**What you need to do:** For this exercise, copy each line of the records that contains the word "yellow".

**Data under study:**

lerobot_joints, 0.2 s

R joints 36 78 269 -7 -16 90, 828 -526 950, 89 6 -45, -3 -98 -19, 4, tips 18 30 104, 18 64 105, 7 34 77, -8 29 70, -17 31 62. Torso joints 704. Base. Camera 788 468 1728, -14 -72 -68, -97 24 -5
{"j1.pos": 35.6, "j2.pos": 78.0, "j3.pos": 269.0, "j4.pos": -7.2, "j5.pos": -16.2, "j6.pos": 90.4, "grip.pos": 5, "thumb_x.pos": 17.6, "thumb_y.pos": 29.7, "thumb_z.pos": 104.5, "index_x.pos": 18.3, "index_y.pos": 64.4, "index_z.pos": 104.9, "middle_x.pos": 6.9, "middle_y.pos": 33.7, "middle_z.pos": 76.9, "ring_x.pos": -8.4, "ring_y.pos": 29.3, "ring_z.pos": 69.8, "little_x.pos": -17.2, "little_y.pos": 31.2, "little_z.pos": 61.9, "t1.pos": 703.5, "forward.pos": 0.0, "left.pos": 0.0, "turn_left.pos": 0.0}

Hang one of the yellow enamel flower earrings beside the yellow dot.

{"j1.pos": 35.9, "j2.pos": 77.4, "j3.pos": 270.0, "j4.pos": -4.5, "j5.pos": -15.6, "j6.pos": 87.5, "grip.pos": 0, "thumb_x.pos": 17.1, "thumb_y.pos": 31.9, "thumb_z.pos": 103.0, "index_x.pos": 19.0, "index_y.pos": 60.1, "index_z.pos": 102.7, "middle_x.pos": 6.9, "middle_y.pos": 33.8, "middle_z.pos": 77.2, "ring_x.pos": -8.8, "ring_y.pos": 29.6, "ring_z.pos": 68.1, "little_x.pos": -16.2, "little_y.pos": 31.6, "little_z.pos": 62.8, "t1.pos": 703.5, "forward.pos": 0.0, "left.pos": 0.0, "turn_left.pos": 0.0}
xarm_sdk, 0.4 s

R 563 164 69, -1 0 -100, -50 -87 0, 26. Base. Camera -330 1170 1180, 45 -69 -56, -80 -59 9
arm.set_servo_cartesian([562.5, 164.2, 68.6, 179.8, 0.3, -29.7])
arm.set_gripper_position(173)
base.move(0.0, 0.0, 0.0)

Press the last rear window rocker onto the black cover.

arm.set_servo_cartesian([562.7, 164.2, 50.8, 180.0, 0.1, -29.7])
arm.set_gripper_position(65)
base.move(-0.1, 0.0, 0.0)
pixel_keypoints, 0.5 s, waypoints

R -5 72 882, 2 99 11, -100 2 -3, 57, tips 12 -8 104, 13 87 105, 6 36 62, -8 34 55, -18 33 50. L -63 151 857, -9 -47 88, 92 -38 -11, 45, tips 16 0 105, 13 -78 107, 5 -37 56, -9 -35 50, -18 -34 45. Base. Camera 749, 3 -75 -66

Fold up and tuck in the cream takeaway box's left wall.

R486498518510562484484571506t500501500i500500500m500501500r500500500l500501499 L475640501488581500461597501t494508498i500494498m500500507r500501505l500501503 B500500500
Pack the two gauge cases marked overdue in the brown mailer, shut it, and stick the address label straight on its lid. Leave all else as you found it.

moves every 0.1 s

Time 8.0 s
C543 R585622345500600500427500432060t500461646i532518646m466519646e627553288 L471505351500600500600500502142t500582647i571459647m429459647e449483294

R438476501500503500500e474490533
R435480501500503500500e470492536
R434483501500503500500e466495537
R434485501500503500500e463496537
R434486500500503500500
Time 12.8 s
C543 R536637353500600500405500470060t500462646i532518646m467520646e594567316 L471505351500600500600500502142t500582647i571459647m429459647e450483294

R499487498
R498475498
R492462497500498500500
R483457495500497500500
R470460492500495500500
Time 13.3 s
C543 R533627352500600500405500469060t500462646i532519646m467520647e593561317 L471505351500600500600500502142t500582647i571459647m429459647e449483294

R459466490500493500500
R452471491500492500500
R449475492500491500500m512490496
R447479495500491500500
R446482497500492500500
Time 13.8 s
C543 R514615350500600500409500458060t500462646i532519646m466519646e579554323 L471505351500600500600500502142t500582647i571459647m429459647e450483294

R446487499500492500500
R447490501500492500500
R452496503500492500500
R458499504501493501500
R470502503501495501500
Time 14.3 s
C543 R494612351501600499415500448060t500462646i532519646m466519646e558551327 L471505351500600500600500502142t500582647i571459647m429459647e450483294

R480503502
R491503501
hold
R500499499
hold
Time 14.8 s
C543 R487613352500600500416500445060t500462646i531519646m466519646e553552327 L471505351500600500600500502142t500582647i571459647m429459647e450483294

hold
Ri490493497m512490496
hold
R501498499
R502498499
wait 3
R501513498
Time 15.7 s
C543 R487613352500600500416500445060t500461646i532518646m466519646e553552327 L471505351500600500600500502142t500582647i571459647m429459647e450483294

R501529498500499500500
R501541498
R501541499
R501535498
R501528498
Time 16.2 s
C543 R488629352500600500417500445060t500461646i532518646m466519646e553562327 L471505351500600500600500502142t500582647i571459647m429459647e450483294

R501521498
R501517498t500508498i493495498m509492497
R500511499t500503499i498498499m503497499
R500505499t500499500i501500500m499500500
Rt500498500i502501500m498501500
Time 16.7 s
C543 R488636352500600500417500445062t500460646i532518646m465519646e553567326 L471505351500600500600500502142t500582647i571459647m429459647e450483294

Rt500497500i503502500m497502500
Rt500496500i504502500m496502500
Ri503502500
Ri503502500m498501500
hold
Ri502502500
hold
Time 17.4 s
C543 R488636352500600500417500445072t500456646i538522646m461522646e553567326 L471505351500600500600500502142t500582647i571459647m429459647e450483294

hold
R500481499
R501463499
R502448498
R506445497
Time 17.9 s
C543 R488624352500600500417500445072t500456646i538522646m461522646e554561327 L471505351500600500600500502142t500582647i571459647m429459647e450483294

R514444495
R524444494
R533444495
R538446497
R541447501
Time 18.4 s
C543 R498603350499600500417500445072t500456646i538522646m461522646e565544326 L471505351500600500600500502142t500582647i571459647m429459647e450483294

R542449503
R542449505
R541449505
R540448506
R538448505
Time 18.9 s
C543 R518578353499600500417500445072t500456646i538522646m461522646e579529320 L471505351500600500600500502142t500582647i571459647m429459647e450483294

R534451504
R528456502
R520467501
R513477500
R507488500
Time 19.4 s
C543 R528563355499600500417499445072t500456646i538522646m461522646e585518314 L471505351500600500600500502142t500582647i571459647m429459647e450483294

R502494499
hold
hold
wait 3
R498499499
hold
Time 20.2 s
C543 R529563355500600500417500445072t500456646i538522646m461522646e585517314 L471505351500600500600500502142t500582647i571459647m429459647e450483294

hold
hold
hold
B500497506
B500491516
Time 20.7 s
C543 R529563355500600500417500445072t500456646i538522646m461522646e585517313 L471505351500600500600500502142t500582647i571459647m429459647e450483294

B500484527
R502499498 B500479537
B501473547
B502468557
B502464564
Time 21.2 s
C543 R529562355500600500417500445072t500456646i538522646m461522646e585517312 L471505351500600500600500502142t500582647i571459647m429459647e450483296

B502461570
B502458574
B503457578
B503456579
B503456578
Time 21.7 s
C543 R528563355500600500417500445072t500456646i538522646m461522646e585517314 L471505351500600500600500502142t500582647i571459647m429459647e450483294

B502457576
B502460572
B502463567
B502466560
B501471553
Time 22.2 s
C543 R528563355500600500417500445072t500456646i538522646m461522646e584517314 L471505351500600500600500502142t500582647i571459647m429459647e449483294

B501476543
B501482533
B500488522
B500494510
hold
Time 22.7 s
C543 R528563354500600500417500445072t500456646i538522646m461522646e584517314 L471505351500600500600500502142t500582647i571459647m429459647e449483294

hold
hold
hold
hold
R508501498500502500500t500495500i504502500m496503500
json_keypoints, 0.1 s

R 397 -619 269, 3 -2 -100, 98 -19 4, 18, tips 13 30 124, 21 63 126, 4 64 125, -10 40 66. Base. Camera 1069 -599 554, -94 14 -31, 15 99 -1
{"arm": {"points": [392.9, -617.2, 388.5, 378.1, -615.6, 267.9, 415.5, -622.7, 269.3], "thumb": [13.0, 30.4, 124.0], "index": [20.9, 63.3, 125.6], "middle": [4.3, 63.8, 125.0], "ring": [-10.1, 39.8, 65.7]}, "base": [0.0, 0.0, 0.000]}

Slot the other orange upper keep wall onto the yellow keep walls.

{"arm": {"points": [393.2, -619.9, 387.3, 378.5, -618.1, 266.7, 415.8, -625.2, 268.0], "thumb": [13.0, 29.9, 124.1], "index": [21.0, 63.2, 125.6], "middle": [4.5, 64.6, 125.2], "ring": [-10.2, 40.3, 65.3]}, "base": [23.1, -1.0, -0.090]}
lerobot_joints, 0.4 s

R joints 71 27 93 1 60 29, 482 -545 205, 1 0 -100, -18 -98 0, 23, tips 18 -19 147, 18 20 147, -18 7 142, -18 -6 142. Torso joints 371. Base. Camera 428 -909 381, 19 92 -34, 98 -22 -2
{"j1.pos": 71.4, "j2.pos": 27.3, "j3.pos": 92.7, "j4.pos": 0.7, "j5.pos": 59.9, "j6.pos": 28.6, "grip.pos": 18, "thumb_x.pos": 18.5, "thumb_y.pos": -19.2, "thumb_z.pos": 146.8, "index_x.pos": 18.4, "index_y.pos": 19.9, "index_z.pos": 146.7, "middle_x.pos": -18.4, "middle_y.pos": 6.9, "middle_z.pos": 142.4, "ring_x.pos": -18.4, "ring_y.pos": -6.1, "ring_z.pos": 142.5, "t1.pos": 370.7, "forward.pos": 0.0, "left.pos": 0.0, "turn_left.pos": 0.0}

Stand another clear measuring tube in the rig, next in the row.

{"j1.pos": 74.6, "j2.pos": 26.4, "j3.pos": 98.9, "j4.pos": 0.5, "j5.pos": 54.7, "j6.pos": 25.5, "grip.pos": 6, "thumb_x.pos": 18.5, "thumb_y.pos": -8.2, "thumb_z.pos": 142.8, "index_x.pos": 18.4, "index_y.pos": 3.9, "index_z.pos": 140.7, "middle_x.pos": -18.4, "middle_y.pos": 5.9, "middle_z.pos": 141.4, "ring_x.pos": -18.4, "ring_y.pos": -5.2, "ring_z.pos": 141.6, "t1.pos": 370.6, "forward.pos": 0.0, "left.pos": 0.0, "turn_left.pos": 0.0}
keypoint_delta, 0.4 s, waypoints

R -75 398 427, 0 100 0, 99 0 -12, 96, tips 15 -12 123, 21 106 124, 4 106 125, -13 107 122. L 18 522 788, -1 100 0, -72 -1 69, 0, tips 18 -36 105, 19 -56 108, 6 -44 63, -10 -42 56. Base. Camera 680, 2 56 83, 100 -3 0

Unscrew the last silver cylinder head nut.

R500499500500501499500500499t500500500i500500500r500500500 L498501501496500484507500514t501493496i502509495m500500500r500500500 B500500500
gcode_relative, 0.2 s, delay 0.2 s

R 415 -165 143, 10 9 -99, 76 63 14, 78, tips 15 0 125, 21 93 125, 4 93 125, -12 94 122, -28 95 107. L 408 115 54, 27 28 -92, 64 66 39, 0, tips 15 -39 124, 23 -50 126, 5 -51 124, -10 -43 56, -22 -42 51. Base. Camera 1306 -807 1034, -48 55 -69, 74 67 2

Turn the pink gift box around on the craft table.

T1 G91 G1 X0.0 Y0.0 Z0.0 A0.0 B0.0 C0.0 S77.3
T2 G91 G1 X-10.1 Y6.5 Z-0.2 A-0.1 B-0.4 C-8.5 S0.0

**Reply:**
Hang one of the yellow enamel flower earrings beside the yellow dot.
Slot the other orange upper keep wall onto the yellow keep walls.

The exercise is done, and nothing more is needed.